Просидев так довольно долго и прикончив бутылку, они в недоумении уставились друг на друга.
— Это та же самая женщина, но в то же время не та. Она меняется, едва уловимо, из года в год.
— Отец был блестящим хирургом. Может, он делал для нее пластические операции?
— Чтобы сделать мочки больше? Или добавить родинки там, где их не было раньше?
Дэвид покачал головой:
— Не знаю… вообще не могу этого понять.
— Тогда, возможно, нам стоит спросить у того единственного, кто точно все об этом знает, — у твоей матери, или кто она на самом деле.
Она сидела так, что половину лица скрывали тени.
— Я Катя Ардонна, — промолвила она. — Всегда была Катей Ардонной и останусь ею, пока не умру.
— А что с несчастным случаем? — настаивал Дэвид. — Я видел свидетельство о смерти моей матери.
— Я твоя мать.
Он снова и снова просматривал альбомы с фотографиями в поисках разгадки и почти сдался, когда нашел фотографию матери в Кемптон-парке на скачках в 1953 году, под руку с улыбающейся брюнеткой. Надпись гласила: «Катя и Джорджина, удачный день на скачках!»
На плече Джорджины отчетливо виднелись три родинки.
Отец Джорджины сидел у окна, невидящим взглядом уставившись через пыльные тюлевые занавески на поток транспорта по Кингстону. На нем был потертый серый кардиган. Сидевшая на коленях возмущенная пестрая кошка сверлила Дэвида пристальным неморгающим взглядом, подозревая в худших намерениях.
— Джорджина ушла на новогоднюю вечеринку в тысяча девятьсот пятьдесят третьем году, и это был последний раз, когда ее видели. Полиция делала все возможное, но не нашла ни единого следа, ничего. Я до сих пор вижу ее лицо, словно это было вчера. Она повернулась и сказала: «Счастливого Нового года, папа!» Я до сих пор слышу ее голос. Но после той ночи у меня не было ни одного счастливого Нового года, ни одного.
Дэвид обратился к матери:
— Расскажи мне о Джорджине.
— Джорджине?
— Да, о Джорджине Филипс, она была твоей подругой. Одной из ближайших подруг.

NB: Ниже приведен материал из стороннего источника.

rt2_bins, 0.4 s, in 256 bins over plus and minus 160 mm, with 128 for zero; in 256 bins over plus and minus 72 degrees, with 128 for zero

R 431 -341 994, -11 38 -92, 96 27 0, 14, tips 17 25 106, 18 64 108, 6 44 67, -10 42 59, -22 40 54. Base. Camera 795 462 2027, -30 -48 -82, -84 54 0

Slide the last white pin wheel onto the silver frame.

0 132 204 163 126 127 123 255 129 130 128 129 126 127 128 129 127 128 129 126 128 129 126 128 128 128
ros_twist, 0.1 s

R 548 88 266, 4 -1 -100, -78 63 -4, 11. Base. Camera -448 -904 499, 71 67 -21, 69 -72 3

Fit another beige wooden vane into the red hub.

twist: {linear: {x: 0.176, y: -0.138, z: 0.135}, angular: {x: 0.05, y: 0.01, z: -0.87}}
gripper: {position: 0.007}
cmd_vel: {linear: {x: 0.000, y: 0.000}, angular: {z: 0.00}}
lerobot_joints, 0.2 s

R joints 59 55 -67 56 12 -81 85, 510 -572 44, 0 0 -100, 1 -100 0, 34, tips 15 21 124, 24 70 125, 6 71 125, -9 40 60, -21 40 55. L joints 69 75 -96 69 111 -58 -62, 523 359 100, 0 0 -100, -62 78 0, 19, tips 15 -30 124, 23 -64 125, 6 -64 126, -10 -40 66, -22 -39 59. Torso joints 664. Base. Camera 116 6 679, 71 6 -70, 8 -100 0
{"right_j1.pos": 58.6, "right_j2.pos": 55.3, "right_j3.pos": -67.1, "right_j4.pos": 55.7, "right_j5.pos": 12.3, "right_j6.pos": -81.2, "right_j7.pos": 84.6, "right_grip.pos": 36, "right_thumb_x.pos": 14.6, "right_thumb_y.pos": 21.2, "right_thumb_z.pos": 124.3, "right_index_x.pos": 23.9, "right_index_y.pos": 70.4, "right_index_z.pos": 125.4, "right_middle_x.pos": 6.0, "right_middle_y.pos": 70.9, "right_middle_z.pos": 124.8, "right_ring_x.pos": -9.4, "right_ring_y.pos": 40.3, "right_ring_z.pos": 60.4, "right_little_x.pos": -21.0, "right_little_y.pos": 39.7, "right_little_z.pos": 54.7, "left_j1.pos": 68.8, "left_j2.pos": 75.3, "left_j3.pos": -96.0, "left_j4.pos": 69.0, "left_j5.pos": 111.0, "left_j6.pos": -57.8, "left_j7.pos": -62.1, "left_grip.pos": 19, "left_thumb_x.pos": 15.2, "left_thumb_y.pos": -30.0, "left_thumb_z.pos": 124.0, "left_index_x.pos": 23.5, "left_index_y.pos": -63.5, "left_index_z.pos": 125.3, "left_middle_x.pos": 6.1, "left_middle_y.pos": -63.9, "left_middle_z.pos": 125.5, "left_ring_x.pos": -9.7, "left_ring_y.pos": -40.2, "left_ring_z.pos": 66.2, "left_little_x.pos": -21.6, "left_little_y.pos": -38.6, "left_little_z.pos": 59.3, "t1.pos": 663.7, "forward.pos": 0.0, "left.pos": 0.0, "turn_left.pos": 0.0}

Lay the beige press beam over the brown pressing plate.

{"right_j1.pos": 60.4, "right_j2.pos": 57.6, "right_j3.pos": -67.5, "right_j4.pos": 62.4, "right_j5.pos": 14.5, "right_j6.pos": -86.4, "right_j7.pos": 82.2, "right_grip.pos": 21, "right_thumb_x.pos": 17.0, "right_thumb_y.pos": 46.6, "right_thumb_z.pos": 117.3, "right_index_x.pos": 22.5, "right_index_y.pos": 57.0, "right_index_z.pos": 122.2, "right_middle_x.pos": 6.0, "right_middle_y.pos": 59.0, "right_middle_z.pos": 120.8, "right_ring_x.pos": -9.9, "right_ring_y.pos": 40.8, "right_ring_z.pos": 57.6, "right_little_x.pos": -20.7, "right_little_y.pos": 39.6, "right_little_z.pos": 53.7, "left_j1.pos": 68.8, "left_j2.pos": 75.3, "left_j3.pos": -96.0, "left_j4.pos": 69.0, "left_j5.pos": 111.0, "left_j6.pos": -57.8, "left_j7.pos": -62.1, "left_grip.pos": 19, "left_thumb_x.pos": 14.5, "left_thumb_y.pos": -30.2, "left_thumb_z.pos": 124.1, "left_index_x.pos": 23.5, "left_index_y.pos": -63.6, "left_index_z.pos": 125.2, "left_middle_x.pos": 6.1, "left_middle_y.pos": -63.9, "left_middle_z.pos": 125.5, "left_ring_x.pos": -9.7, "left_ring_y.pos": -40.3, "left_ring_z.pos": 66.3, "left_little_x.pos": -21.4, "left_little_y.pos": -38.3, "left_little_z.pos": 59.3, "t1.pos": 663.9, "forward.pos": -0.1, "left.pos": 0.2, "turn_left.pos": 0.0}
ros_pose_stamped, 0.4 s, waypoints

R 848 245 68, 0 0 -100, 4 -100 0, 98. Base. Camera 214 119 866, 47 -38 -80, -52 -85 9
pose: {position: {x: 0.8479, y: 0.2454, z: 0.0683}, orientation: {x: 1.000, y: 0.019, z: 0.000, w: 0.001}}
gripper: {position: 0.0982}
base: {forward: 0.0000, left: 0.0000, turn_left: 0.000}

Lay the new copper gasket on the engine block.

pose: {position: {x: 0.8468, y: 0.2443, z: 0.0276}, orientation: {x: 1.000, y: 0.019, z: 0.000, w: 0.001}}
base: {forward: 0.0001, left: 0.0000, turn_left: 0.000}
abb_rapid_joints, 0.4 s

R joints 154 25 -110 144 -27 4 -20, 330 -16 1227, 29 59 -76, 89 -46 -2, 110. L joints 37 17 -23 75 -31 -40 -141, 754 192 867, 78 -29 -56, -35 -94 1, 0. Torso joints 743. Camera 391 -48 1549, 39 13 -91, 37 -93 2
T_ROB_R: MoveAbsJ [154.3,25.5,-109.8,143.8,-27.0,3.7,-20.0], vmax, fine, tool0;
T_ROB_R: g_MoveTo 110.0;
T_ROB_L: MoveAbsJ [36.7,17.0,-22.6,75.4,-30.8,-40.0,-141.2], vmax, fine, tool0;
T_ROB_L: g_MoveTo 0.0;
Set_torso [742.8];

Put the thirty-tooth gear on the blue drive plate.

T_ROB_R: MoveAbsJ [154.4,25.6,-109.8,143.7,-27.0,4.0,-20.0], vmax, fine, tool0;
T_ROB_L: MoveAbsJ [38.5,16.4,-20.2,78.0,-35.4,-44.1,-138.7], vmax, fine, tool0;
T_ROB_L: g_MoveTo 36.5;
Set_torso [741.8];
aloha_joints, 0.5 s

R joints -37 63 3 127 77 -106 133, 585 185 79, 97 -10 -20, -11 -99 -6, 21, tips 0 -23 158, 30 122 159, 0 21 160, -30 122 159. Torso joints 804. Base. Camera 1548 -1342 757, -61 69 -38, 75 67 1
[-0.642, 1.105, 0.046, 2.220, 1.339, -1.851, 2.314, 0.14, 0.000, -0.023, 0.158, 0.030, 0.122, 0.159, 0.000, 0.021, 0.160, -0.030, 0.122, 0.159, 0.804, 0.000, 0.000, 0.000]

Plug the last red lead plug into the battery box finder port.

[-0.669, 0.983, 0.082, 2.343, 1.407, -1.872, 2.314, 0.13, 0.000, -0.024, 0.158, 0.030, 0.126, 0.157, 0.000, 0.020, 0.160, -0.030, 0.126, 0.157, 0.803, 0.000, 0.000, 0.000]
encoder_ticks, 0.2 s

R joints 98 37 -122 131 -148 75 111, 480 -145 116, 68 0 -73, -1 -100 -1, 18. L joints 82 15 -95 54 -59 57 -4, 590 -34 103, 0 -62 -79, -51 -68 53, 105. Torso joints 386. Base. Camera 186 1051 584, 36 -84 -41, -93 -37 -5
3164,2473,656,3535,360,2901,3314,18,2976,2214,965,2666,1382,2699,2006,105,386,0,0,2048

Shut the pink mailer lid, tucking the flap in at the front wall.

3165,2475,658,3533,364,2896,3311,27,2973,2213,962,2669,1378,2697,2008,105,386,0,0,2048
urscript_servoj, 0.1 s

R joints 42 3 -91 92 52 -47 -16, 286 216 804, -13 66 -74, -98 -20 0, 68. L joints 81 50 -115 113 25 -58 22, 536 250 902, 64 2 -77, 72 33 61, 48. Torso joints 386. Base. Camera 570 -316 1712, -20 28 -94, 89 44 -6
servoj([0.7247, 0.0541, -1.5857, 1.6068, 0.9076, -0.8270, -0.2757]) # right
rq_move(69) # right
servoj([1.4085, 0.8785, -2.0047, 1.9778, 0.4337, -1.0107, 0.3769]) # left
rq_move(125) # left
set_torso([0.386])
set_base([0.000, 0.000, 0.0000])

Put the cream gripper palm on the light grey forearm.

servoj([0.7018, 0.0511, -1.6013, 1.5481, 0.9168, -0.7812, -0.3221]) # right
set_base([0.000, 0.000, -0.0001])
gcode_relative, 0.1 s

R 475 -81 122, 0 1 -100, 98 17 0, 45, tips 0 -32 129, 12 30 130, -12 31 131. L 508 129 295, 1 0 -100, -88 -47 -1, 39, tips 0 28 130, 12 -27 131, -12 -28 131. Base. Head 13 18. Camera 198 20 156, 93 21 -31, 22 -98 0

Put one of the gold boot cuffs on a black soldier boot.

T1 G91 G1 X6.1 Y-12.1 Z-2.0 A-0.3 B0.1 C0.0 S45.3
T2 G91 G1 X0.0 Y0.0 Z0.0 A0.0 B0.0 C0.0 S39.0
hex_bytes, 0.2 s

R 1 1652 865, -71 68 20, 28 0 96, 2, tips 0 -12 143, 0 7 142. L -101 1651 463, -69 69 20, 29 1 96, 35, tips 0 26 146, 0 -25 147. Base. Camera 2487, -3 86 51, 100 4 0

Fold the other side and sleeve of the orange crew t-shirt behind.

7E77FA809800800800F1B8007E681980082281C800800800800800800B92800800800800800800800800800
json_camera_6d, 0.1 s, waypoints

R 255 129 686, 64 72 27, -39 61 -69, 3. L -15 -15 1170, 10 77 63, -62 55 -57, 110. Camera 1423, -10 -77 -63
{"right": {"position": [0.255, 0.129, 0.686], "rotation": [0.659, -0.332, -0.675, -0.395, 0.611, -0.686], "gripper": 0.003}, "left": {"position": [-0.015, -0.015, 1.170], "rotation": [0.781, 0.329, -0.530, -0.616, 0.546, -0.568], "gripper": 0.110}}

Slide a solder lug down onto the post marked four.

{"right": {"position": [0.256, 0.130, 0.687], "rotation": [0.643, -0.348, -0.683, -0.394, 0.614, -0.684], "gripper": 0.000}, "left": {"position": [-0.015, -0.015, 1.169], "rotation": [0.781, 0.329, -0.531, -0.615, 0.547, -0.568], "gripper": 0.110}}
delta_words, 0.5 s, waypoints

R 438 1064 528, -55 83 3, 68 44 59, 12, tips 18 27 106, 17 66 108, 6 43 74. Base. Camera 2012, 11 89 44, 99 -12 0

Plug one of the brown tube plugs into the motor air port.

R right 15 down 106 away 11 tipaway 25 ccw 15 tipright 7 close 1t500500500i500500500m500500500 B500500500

— Ох, ради бога, почему ты хочешь знать о ней? Она пропала, исчезла.
— Думаю, я выяснил, где она, — промолвил Дэвид. — Или, по крайней мере, я думаю, что знаю, где ее часть. Рука, так ведь?
Мать молча уставилась на него.
— Боже мой! — выдохнула она наконец. — Спустя все эти годы… никогда не думала, что кто-нибудь это выяснит.
Катя Ардонна стояла в центре комнаты, и на ней был лишь пеньюар бледно-персикового цвета. Бонни осталась в углу, испуганная, но завороженная. Дэвид стоял рядом со своей матерью.
— Он боготворил меня — вот в чем вся проблема. Думал, что я была богиней, что я ненастоящая. И он оказался таким собственником! Не позволял мне говорить с другими мужчинами. Всегда звонил, чтобы проверить, где я была. В конце концов я начала чувствовать себя как в ловушке, словно задыхалась в клетке. Я выпила слишком много виски и села за руль.